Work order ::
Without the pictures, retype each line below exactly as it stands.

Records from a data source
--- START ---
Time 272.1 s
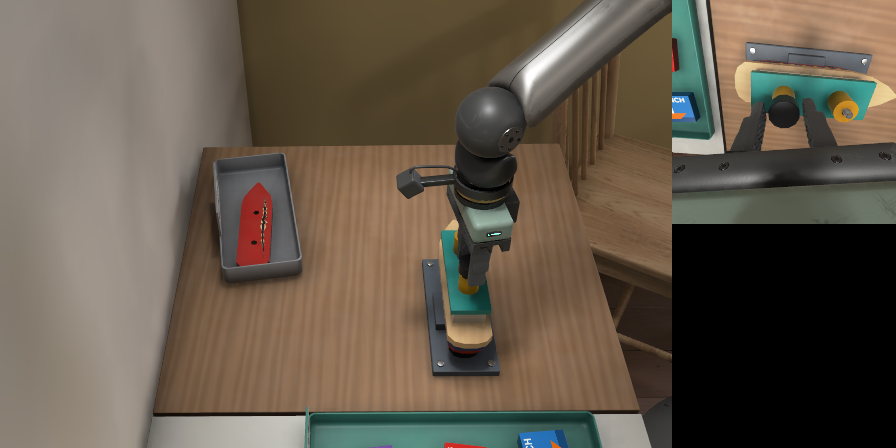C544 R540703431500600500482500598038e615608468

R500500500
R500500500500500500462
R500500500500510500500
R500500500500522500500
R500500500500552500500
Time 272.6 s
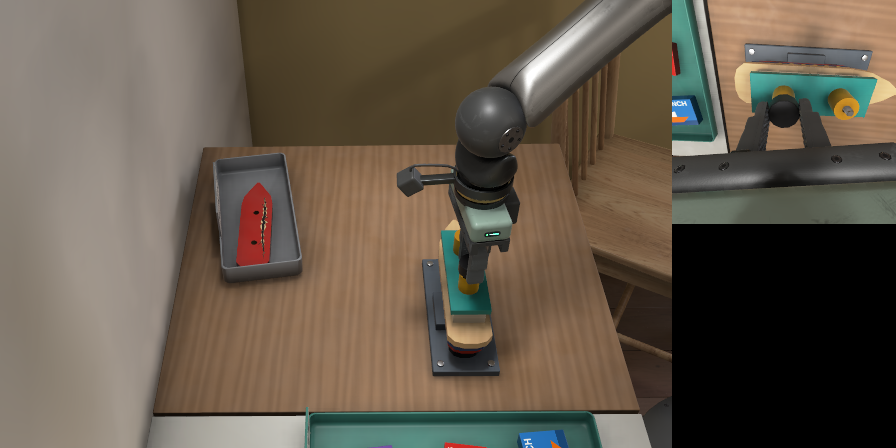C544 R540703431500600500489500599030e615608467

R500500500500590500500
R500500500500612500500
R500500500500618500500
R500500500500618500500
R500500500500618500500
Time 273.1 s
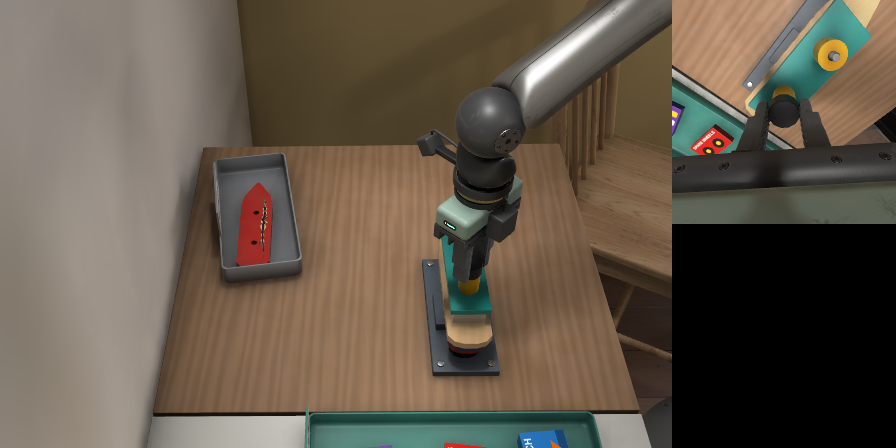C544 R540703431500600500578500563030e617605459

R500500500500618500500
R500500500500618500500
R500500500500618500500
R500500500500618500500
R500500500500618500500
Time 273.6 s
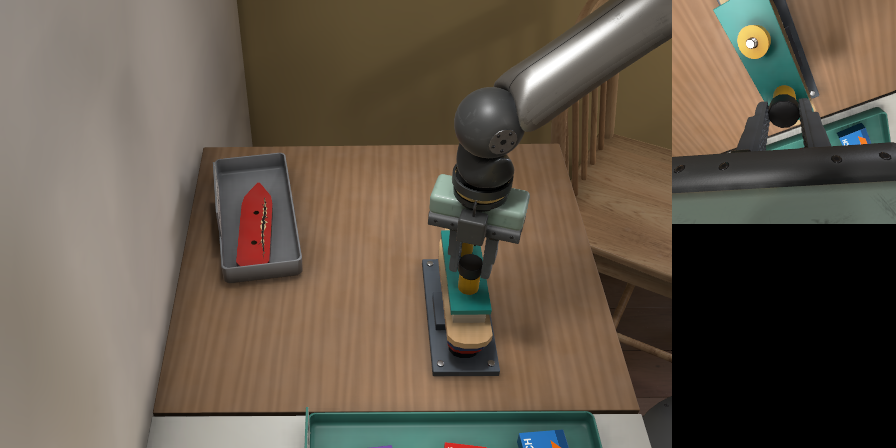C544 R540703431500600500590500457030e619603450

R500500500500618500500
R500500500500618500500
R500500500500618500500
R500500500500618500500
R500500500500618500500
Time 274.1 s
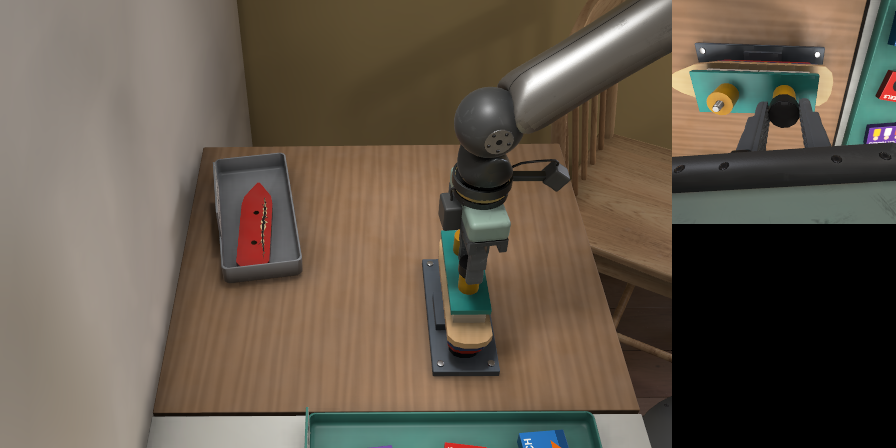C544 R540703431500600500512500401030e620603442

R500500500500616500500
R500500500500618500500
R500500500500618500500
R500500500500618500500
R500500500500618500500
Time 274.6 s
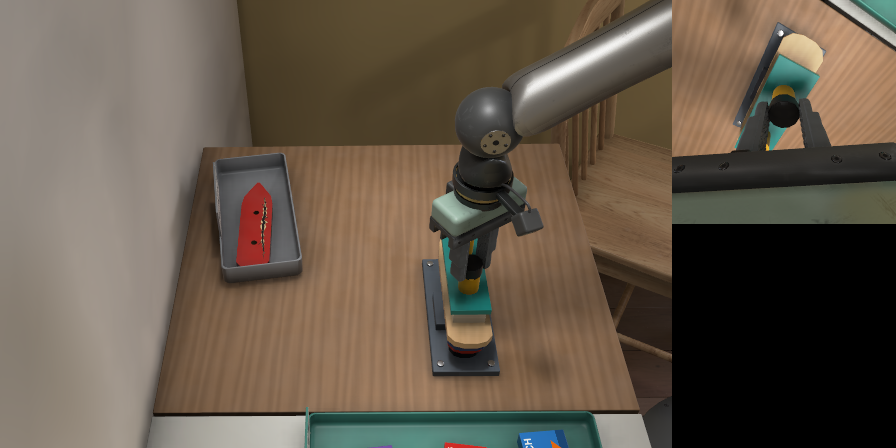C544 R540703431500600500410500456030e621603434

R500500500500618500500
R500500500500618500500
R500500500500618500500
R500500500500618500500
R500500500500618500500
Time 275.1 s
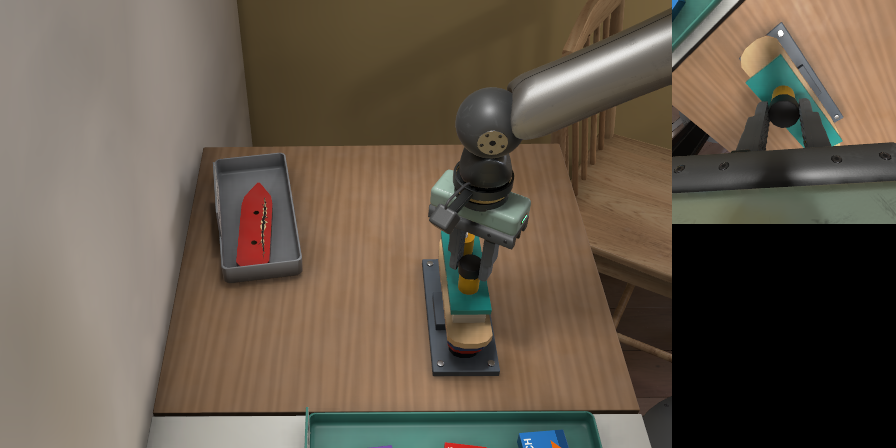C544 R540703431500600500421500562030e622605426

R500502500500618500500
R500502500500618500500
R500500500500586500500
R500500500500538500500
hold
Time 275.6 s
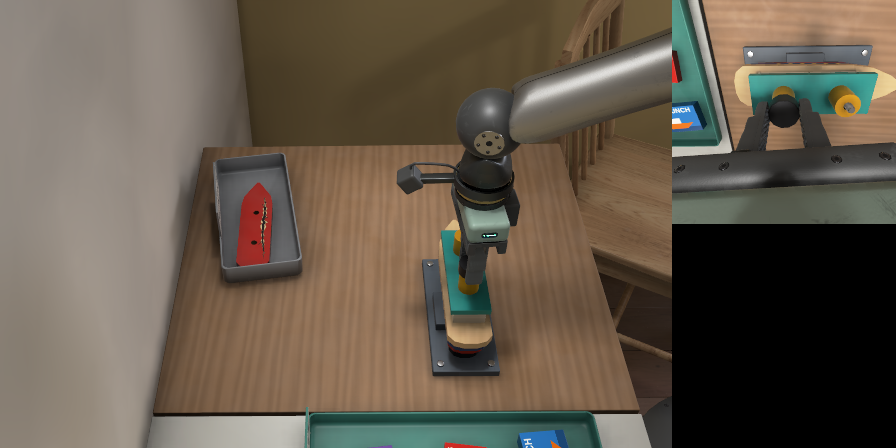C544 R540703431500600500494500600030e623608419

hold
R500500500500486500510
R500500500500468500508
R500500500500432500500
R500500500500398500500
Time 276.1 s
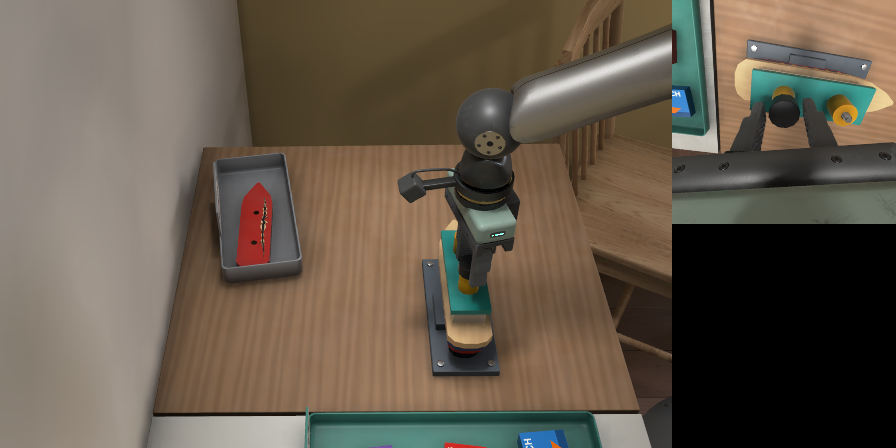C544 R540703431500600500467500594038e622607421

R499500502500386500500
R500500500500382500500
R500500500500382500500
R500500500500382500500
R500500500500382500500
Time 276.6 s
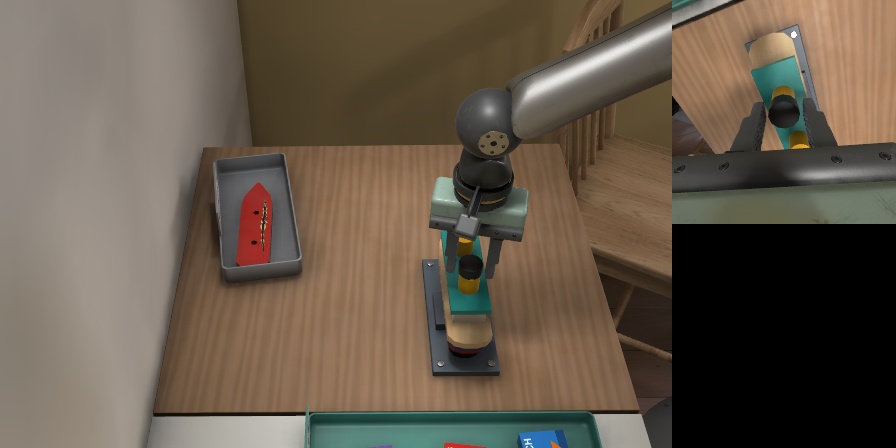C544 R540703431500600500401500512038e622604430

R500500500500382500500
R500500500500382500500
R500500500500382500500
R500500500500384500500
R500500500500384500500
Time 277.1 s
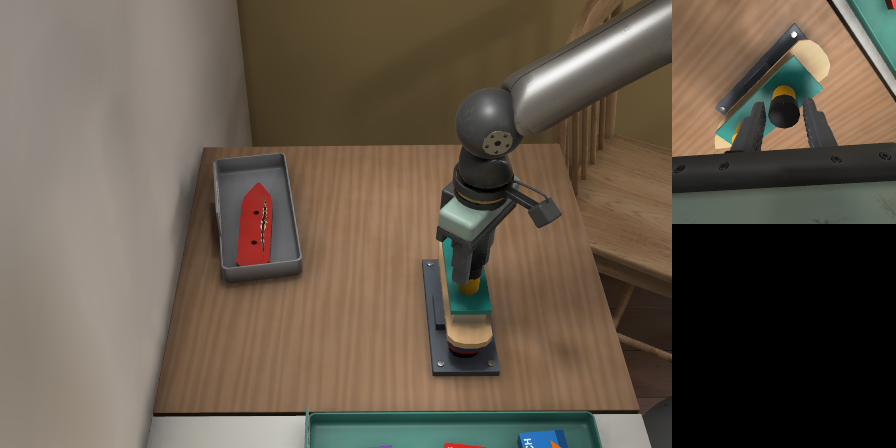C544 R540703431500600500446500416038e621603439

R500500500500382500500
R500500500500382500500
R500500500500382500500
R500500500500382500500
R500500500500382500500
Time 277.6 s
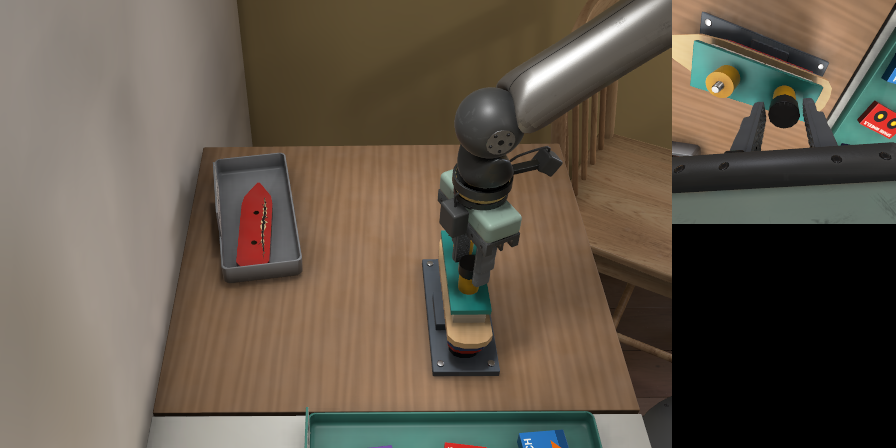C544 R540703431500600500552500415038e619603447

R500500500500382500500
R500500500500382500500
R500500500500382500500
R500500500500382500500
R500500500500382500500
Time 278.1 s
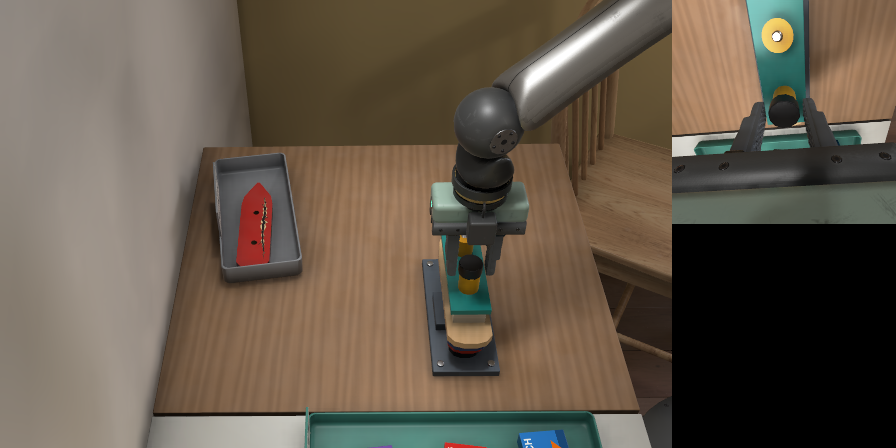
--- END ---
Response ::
Time 272.1 s
C544 R540703431500600500482500598038e615608468

R500500500
R500500500500500500462
R500500500500510500500
R500500500500522500500
R500500500500552500500
Time 272.6 s
C544 R540703431500600500489500599030e615608467

R500500500500590500500
R500500500500612500500
R500500500500618500500
R500500500500618500500
R500500500500618500500
Time 273.1 s
C544 R540703431500600500578500563030e617605459

R500500500500618500500
R500500500500618500500
R500500500500618500500
R500500500500618500500
R500500500500618500500
Time 273.6 s
C544 R540703431500600500590500457030e619603450

R500500500500618500500
R500500500500618500500
R500500500500618500500
R500500500500618500500
R500500500500618500500
Time 274.1 s
C544 R540703431500600500512500401030e620603442

R500500500500616500500
R500500500500618500500
R500500500500618500500
R500500500500618500500
R500500500500618500500
Time 274.6 s
C544 R540703431500600500410500456030e621603434

R500500500500618500500
R500500500500618500500
R500500500500618500500
R500500500500618500500
R500500500500618500500
Time 275.1 s
C544 R540703431500600500421500562030e622605426

R500502500500618500500
R500502500500618500500
R500500500500586500500
R500500500500538500500
hold
Time 275.6 s
C544 R540703431500600500494500600030e623608419

hold
R500500500500486500510
R500500500500468500508
R500500500500432500500
R500500500500398500500
Time 276.1 s
C544 R540703431500600500467500594038e622607421

R499500502500386500500
R500500500500382500500
R500500500500382500500
R500500500500382500500
R500500500500382500500
Time 276.6 s
C544 R540703431500600500401500512038e622604430

R500500500500382500500
R500500500500382500500
R500500500500382500500
R500500500500384500500
R500500500500384500500
Time 277.1 s
C544 R540703431500600500446500416038e621603439

R500500500500382500500
R500500500500382500500
R500500500500382500500
R500500500500382500500
R500500500500382500500
Time 277.6 s
C544 R540703431500600500552500415038e619603447

R500500500500382500500
R500500500500382500500
R500500500500382500500
R500500500500382500500
R500500500500382500500
Time 278.1 s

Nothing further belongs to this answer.